Cuba's intervention in Venezuela: A strategic occupation with global implications

 

Author: Maria C. Werlau
Editor: Club Ediciones, Neo (2019)
414 págs
Available at: Amazon 
Disponible también en español

 

This in-depth and comprehensive investigation describes how “revolutionary” Cuba essentially occupied Venezuela not through a large military force in-situ but asymmetrically, by placing assets strategically to command Venezuela’ security forces, economy, information, communications, and society in general. It explores the evolution of a long-held plan that led to a radical political alliance and regional integration project and the establishment of an international criminal network.

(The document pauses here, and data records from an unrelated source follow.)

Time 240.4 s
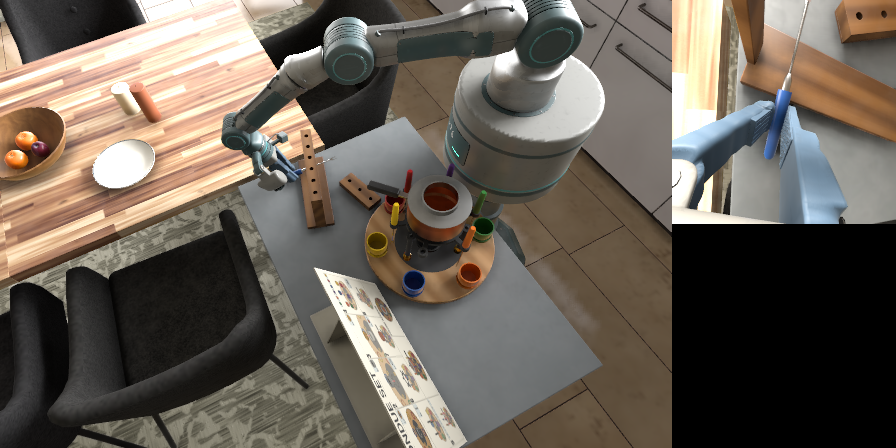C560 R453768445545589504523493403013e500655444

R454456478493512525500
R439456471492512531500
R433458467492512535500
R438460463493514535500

Finally, it explains how the much smaller, poorer, and underdeveloped Cuba pulled this off, thanks to a unique methodological tool kit arisen from the totalitarian nature of its system. The implications are far from regional.

The author, Maria Werlau, is co-founder and President of Free Society Project, also known as Cuba Archive/Archivo Cuba, devoted to advance human rights through research and scholarship, as well as to compile for many years a detailed record of untimely deaths and disappearances at the hands of two dictators: Fulgencio Batista & Fidel Castro. Her extensive publications on Cuba cover a wide range of issues.

The Venezuelan power struggle, playing out with a great humanitarian disaster as a backdrop, will remain in the headlines until there is some form of radical resolution. For the detailed background on why Cuban police state methods have made the Maduro regime such a hard nut to crack, Ms. Werlau's book is an essential guide.